例えば上達するとかそういうのは度外視で単に曲をおもいきり吹くためだけのストレス発散時間にするとか。二重奏なら一緒に吹いてアンサンブルできるのでそれも楽しいと思います。


レッスンの基本は「積み重ね」です。レッスンで手に入れた知識や方法を自分のスキルに昇華して、さらに高度なことやクオリティの高いものを手に入れていくこと。しかし、これはプロを目指す音大生が持つ目的とも言えます。僕はレッスンというのはもっと自由なものだと考えているので、そうした古典的発想で、趣味でやっている人たち全員にその方法を強制させる必要はないと思っています。だから「上達する気はない」という意思もアリだと思うし、講師がそれを尊重すべきだと考えます。まあ、本当のことを言うと「上達する気はない」と考えている生徒さんに「もっと上達したい」と感じてもらうようなレッスンをしていくことこそが講師の力の見せ所とも言えますが。



1ヶ月3回

30分レッスンの場合や、60分レッスンでもトランペットを始めたばかりの初心者の方の場合、このペースで手取り足取り忘れないように地盤を固めることは良いと思います。

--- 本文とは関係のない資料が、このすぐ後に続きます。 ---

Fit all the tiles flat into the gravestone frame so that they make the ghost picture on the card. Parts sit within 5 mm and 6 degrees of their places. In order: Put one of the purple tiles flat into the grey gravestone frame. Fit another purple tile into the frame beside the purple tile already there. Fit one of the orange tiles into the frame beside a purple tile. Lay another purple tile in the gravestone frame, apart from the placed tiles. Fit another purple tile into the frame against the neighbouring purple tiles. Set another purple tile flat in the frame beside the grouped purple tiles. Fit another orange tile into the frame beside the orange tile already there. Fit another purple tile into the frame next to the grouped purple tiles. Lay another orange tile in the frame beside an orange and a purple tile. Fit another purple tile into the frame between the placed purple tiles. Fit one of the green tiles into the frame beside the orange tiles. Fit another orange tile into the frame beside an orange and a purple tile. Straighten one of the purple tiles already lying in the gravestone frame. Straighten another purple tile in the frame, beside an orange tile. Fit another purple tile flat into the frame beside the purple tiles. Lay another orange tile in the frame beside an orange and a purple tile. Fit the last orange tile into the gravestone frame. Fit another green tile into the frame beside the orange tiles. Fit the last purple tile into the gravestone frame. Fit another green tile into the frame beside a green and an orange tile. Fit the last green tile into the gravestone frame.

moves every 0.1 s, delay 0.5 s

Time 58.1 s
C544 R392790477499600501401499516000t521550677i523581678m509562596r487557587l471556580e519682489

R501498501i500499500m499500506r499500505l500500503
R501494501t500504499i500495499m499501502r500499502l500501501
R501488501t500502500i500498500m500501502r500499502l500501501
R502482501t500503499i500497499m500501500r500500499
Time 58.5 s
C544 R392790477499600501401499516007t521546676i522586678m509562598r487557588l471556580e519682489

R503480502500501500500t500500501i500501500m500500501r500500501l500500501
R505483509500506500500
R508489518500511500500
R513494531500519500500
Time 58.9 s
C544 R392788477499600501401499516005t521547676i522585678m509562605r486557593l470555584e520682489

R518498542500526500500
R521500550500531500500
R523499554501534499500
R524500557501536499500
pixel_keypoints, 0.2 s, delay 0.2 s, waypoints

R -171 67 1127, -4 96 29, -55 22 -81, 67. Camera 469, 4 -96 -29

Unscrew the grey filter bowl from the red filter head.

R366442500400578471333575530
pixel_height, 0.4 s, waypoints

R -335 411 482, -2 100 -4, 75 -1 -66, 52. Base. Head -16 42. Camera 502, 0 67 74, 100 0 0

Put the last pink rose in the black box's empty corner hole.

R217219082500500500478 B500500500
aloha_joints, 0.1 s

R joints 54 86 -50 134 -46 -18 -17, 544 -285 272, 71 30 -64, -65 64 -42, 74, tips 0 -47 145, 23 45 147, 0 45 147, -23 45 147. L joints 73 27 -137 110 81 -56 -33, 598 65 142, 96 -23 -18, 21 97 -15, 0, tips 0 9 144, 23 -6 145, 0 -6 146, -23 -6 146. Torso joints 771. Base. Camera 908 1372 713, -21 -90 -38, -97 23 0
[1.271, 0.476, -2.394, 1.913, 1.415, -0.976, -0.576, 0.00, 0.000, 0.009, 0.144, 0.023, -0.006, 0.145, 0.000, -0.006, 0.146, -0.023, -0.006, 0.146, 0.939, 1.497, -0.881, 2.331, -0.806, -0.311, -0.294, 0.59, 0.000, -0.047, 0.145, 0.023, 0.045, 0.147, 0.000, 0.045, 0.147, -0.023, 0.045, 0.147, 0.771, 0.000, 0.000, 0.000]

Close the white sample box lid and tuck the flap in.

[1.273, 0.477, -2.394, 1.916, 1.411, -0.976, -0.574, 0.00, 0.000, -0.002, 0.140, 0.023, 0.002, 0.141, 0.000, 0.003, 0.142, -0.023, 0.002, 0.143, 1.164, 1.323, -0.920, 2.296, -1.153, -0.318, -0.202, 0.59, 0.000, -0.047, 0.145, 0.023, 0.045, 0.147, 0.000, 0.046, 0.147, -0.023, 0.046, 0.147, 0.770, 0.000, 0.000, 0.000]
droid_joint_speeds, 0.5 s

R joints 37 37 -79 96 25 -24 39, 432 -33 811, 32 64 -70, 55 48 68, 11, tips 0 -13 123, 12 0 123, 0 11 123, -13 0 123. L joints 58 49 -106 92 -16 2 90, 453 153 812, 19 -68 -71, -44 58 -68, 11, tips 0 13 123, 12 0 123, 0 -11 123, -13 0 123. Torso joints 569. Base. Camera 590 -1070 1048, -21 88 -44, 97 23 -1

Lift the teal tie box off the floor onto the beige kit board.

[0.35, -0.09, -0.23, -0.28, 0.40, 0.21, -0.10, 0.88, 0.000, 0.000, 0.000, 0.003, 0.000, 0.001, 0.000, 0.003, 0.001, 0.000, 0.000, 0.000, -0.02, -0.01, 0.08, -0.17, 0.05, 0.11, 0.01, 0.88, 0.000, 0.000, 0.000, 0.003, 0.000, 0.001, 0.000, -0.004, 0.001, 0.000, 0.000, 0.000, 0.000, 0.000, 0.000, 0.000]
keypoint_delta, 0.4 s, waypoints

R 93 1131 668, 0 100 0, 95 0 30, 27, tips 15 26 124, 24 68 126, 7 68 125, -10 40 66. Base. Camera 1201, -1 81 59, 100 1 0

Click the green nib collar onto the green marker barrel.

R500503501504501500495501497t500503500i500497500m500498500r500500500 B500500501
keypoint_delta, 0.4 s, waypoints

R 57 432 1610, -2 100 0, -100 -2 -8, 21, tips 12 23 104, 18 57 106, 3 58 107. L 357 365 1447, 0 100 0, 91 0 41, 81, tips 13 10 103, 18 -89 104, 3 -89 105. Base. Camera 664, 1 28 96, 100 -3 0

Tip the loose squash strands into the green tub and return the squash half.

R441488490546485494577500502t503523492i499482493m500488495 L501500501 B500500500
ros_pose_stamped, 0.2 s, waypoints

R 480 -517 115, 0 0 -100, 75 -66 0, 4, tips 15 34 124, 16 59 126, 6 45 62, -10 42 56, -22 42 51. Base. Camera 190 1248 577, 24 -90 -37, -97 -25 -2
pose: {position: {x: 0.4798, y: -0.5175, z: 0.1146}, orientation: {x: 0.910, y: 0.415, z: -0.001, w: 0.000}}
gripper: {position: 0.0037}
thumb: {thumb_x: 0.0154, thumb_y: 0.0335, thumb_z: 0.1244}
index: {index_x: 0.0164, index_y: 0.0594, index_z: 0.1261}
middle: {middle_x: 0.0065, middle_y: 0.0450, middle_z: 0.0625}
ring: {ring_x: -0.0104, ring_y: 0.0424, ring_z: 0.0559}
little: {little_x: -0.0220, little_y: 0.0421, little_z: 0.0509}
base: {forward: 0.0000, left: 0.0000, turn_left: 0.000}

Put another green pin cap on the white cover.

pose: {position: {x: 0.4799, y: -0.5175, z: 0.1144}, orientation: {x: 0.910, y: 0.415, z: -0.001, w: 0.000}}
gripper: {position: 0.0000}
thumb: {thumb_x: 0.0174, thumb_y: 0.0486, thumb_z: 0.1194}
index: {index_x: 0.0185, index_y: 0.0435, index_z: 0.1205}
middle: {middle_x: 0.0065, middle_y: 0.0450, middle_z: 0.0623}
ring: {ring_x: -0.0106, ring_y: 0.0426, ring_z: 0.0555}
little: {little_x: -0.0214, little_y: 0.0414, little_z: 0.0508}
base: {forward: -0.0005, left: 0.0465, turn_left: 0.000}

ただ、しっかりした内容のレッスンだと情報過多になって消化しきれないかもしれません。音大や音高を受験する方など、情報量の多さをハイペースで消化吸収する訓練も目的とするならば良いかもしれません。

受講してみるとわかりますが、1ヶ月に3回というのはもはや毎週受けている感じ=いつもトランペットのことが頭の中にある状態になりますので、それが堪らなく楽しいのであれば良いですが、ストレスに感じる可能性もあります。




[熱しやすく冷めやすいタイプはご注意]

とても熱量が高い状態で教室にいらしてくださる方は僕としてもとても嬉しいのですが、「60分レッスンを1ヶ月4回受講したい」とおっしゃったりする場合は一度冷静になっていただくよう今回のようなお話をしています。

その強火の熱量を中火くらいに抑えてガス欠にならないよう長く継続するほうが有意義なレッスンになります。



いかがでしょうか、レッスンを受けるにしてもその時間と回数で印象は大きく変わります。ご自身の目的やモチベーションと比較して最もベストなペースを見つけてください。

レッスンに関するお話は今後もこのブログで書いていきたいと思います。